The Tamarin is a small species in the Callitrichidae family. The Callitrichidae family also contains their close relatives, the marmosets, and the lion Tamarins. Researchers recognize 18 different species of Tamarins, all in the taxonomic genus Saguinus. Read on to learn about the Tamarin.
Description of the Tamarin
Each of the different species is slightly different from the next. Some species have grey or black fur, while others have golden, orange, white, red, or brown accents or colors. One even has long, mustache-like fur on its mouth!
Throughout the variety of species, most only measure about 8 or 9 in. in length. Their tails usually measure about 12 – 14 in. long. These creatures typically weigh between 8 oz. and 30 oz. or so.
Interesting Facts About the Tamarin
These monkeys certainly come in a variety of shapes and sizes. Learn some of the interesting traits and behaviors that make some individual species so unique below.
- Emperor Tamarin – This monkey’s mustache puts even the most accomplished hipster to shame. Researchers named this little primate after emperor Friedrich Wilhelm of Germany, based on its incredible likeness of the monarch’s mustache.
- Cotton Top Tamarin – This species truly lives up to its name! The cotton top has some seriously luscious locks! The skin on its face is dark grey, which provides the perfect contrast for the long, bright-white fur on its head. Sadly, human activity has pushed this species to the brink of extinction.
- Silvery-Brown Tamarin – Another species on the edge is the silvery-brown. This species lives only in Colombia, and faces several dire threats. Humans are destroying their habitat for agriculture and logging, and capturing them for the exotic pet trade. The IUCN lists the silvery-brown species as Endangered.

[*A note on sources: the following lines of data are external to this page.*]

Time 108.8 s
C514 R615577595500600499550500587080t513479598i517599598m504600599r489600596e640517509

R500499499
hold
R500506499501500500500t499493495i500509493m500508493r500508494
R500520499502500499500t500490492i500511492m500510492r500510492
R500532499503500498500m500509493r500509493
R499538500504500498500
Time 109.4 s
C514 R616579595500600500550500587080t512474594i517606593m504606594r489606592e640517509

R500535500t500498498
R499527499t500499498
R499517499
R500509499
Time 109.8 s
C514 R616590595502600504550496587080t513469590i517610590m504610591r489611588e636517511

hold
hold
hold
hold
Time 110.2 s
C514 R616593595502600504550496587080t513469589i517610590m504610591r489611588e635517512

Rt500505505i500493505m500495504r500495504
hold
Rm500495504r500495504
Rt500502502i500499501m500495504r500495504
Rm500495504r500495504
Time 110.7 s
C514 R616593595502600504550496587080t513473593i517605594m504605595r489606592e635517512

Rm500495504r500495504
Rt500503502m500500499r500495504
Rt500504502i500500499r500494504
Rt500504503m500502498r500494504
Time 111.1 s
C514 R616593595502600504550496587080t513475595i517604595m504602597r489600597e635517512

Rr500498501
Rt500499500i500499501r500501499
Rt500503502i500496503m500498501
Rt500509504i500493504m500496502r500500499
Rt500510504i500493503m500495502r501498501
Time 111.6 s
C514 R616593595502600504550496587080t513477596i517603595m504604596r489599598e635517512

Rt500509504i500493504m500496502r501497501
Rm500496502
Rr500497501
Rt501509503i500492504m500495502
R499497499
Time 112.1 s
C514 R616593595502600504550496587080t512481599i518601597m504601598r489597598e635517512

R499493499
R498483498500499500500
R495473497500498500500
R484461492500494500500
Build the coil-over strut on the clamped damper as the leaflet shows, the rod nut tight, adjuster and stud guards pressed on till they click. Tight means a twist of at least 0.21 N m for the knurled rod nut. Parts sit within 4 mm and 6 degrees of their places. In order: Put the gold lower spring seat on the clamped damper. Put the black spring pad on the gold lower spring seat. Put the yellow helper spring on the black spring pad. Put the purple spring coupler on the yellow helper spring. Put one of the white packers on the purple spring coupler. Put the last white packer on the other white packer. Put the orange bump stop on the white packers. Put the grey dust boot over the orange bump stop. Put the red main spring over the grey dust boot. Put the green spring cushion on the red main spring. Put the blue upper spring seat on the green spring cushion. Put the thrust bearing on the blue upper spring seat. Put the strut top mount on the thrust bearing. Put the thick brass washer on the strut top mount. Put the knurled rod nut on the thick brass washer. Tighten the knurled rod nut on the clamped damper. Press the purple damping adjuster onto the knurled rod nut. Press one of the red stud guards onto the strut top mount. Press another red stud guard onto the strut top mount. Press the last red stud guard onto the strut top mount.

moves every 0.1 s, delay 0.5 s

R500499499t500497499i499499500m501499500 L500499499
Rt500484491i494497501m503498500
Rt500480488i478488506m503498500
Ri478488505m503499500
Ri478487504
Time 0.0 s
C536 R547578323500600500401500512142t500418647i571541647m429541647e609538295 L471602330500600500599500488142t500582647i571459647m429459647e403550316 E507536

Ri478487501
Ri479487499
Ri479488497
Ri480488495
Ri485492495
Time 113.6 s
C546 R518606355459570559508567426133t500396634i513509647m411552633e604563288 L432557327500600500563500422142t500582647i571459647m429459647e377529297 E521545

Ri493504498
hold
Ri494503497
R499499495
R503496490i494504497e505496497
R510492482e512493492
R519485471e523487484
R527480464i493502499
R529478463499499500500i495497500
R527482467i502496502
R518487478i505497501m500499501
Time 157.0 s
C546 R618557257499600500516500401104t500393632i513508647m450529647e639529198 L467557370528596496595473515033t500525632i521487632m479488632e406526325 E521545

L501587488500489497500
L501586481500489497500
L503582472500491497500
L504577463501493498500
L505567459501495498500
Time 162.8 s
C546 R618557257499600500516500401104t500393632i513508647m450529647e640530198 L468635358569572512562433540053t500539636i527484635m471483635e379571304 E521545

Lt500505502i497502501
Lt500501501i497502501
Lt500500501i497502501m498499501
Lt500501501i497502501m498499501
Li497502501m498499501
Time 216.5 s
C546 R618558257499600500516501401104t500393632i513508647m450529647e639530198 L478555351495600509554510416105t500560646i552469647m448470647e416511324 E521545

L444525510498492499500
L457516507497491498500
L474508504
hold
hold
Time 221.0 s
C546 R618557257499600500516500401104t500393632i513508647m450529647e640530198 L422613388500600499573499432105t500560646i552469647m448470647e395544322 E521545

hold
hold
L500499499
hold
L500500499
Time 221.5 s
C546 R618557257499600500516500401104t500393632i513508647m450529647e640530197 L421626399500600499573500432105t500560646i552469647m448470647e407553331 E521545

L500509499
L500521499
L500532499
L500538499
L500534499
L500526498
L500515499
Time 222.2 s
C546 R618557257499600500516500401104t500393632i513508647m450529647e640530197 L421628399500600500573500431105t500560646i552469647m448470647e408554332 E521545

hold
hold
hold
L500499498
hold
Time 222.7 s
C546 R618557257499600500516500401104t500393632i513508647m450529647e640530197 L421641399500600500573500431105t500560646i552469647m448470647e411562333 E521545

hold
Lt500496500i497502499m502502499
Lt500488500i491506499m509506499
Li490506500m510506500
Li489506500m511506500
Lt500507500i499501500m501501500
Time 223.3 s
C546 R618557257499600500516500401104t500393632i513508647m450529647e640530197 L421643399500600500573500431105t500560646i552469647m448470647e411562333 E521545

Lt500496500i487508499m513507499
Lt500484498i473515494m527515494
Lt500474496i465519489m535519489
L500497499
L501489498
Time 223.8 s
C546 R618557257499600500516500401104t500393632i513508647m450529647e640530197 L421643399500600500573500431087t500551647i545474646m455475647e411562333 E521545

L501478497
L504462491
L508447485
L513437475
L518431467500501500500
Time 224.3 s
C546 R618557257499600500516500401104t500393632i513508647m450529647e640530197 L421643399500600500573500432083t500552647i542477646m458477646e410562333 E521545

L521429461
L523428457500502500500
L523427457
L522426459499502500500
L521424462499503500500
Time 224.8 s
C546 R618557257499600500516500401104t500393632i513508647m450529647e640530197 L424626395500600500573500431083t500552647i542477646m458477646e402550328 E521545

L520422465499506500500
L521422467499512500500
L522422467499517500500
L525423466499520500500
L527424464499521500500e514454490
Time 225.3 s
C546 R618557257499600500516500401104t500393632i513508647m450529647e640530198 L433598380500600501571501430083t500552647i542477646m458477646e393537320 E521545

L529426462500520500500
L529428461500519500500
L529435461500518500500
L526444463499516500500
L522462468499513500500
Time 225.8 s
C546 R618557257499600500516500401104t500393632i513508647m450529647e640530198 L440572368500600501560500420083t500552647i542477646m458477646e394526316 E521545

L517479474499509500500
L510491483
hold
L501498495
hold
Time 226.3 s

- Geoffroy’s Tamarin – If you’re into punk-rock, this species is hand-picked for you! It has an impressive white mohawk running across its dark grey head. To top that off, it also has bright red fur around the base of its neck as well!
Habitat of the Tamarin
As a whole, these creatures occupy forested regions with lots of trees to hide and forage in. They rarely stray from the treetops, and only come down to the forest floor to search for food occasionally. Additionally, they prefer sleeping in hollowed-out tree cavities.
Some of the different types of habitats that these monkeys occupy include rainforest, scrub forest, woodland, secondary growth forest, and more.
Distribution of the Tamarin
While most species live in South America, these creatures do live as far north as Central America. The range of each species varies. Some occupy incredibly wide distributions, while others live only in a small region.
Diet of the Tamarin
Though each species is different, most Tamarins are omnivores. This means they eat both plants and animals. Their diet typically contains a variety of fruits, berries, insects, small animals, and more. Some species specialize on certain types of foods.
Tamarin and Human Interaction
Human activity impacts these monkeys in a variety of ways. People destroy their forest habitat for agriculture, logging, mining, and spreading populations. They also capture the primates for use in the illegal exotic pet trade.
Some species have wide distributions with high numbers, and this activity doesn’t impact them as heavily. Other species suffer severe losses from this activity.
Humans have not domesticated these monkeys in any way.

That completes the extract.